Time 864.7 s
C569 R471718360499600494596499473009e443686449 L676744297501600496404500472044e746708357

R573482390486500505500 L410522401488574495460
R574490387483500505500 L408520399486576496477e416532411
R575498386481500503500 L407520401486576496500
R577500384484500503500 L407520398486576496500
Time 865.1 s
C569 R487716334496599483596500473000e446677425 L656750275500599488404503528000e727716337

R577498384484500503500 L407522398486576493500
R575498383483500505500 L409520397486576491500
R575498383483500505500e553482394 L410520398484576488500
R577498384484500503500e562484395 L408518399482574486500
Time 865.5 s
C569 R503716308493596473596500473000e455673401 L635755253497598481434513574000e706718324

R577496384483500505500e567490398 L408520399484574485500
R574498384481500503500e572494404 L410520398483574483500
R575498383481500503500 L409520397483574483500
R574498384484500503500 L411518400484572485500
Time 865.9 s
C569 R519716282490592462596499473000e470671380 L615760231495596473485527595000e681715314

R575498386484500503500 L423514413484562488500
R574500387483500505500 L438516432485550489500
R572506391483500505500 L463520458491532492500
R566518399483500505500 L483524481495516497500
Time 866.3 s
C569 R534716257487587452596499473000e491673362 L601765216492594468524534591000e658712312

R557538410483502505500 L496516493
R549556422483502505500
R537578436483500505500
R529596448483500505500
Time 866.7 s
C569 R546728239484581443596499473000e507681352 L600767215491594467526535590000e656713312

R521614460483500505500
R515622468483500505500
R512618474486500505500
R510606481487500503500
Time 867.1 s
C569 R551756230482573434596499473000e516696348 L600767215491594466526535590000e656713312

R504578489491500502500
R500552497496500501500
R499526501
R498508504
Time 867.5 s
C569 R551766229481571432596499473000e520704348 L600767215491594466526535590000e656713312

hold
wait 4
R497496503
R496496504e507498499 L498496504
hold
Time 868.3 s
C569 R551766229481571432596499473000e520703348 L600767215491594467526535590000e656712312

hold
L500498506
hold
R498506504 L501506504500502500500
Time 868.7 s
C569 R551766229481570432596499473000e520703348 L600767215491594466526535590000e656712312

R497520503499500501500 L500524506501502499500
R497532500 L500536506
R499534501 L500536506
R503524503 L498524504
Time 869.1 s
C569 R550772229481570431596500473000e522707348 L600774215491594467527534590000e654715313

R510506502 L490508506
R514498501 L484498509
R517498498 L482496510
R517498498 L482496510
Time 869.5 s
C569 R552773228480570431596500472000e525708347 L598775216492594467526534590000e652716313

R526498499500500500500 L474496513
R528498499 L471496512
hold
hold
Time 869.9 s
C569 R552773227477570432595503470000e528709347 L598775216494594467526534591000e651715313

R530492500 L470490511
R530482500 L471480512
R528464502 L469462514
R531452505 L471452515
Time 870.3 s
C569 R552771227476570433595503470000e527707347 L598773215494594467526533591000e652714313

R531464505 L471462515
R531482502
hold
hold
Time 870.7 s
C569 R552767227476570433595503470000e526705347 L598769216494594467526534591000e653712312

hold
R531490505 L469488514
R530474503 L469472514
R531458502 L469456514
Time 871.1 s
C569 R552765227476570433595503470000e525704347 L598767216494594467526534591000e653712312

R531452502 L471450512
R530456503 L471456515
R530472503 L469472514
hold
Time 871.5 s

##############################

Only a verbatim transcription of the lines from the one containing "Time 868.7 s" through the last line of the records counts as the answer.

Time 868.7 s
C569 R551766229481570432596499473000e520703348 L600767215491594466526535590000e656712312

R497520503499500501500 L500524506501502499500
R497532500 L500536506
R499534501 L500536506
R503524503 L498524504
Time 869.1 s
C569 R550772229481570431596500473000e522707348 L600774215491594467527534590000e654715313

R510506502 L490508506
R514498501 L484498509
R517498498 L482496510
R517498498 L482496510
Time 869.5 s
C569 R552773228480570431596500472000e525708347 L598775216492594467526534590000e652716313

R526498499500500500500 L474496513
R528498499 L471496512
hold
hold
Time 869.9 s
C569 R552773227477570432595503470000e528709347 L598775216494594467526534591000e651715313

R530492500 L470490511
R530482500 L471480512
R528464502 L469462514
R531452505 L471452515
Time 870.3 s
C569 R552771227476570433595503470000e527707347 L598773215494594467526533591000e652714313

R531464505 L471462515
R531482502
hold
hold
Time 870.7 s
C569 R552767227476570433595503470000e526705347 L598769216494594467526534591000e653712312

hold
R531490505 L469488514
R530474503 L469472514
R531458502 L469456514
Time 871.1 s
C569 R552765227476570433595503470000e525704347 L598767216494594467526534591000e653712312

R531452502 L471450512
R530456503 L471456515
R530472503 L469472514
hold
Time 871.5 s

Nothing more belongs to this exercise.